“Poor girl! No wonder she looks as if she had seen great troubles. I wonder she is alive. Well, I’ll not add to them! She treated me badly; but she has treated you worse. And afraid of me! Why, every one knows that my bark is worse than my bite—in fact, I have no bite. And you stuck to her when she had no friends! Oh what a treacherous old serpent was that Harper—harridan. Steady payment for nine years. And to treat my daughter so! And I actually gave that sour old maid a present for her kindness to Maddie. They did not know you were married to her?”
“No; scarcely any one know.”
“And what’s to be done! How is it to be declared, this marriage. How is the world to be told that Madeline has been humbugging them for the last two years as Miss West?”

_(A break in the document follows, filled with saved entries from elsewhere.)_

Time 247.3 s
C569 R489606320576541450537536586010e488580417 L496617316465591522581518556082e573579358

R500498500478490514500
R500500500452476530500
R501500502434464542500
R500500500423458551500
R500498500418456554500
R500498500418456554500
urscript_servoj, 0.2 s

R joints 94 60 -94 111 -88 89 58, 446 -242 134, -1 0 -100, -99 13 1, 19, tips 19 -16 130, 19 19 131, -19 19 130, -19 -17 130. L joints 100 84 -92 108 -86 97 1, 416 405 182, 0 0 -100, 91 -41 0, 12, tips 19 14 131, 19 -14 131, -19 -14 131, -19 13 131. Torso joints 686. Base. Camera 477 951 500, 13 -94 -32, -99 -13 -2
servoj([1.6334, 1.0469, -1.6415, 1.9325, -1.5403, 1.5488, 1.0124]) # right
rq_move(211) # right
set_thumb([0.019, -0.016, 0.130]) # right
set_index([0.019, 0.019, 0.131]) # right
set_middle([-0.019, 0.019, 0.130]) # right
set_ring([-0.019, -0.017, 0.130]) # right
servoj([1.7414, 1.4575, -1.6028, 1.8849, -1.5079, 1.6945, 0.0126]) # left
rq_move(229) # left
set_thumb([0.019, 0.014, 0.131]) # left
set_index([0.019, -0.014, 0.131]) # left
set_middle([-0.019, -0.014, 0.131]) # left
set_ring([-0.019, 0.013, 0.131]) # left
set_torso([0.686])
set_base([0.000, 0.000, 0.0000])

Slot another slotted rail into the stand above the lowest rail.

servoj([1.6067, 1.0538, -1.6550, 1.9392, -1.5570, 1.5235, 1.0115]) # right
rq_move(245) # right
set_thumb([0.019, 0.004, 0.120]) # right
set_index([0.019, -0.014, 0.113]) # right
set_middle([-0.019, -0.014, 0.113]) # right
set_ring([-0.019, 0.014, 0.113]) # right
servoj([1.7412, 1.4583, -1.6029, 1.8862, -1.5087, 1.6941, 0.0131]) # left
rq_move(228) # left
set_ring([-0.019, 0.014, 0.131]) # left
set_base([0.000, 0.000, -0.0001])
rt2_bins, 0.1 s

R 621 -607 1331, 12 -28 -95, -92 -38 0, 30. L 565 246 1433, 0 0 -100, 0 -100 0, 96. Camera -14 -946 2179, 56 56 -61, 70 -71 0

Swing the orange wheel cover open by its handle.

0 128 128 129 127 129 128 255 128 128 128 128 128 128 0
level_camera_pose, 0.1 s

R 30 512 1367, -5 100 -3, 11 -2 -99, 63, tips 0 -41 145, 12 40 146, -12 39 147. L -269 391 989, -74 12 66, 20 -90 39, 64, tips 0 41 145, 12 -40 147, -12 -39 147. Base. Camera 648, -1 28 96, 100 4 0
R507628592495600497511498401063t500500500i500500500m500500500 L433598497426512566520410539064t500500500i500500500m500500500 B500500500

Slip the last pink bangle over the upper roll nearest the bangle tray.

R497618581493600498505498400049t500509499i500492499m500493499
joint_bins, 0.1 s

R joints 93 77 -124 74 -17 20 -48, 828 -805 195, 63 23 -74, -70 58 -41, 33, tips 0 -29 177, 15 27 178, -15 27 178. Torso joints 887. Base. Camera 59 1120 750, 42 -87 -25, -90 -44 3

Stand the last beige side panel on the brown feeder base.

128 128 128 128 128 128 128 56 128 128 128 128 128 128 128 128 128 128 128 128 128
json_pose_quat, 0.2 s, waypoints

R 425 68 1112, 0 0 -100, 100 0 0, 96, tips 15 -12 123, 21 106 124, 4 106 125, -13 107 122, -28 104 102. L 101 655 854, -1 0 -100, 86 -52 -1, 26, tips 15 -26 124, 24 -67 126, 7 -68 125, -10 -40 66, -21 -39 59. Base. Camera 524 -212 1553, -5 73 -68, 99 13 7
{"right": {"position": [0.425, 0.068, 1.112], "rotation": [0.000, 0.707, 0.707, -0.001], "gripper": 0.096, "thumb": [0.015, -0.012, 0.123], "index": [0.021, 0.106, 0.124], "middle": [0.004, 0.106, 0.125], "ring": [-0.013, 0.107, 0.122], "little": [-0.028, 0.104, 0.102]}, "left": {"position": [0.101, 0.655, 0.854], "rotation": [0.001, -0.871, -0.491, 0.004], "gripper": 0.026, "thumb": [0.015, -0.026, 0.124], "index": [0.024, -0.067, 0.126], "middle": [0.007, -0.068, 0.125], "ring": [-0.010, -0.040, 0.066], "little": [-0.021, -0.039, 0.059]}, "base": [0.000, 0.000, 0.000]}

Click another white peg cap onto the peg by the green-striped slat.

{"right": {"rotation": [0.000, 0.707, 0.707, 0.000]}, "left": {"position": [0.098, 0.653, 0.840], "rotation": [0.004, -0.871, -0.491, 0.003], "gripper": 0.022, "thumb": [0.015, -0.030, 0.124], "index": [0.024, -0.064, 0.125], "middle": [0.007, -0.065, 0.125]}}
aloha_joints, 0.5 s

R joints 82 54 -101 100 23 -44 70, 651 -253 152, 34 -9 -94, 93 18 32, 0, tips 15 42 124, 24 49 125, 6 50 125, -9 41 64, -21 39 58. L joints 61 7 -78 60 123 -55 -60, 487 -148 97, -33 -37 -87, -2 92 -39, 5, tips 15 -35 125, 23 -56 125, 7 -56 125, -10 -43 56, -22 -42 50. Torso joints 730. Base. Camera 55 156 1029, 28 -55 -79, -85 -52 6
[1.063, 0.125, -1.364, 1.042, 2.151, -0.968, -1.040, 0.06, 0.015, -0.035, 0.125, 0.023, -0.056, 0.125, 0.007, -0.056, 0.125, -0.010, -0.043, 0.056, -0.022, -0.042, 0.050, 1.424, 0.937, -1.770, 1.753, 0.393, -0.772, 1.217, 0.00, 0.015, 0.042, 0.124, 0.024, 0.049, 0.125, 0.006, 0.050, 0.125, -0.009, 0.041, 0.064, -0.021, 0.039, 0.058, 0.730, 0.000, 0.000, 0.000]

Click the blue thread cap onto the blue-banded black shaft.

“The wedding can easily be put in the paper as having taken place in London, with no date. It will only be a nine-days wonder. We can send it from the first place we touch at.”
“Ah, you are a clever fellow, Wynne. Hallo! the lights are going out, and we shall be in darkness.”
“But you are no longer in darkness respecting me.”
“Well, I feel in a regular fog. And so you’re my son-in-law!”
“Yes; there is no doubt about that.”
“It’s odd that I always cottoned to you.”
“You will not be harsh with Madeline, will you?”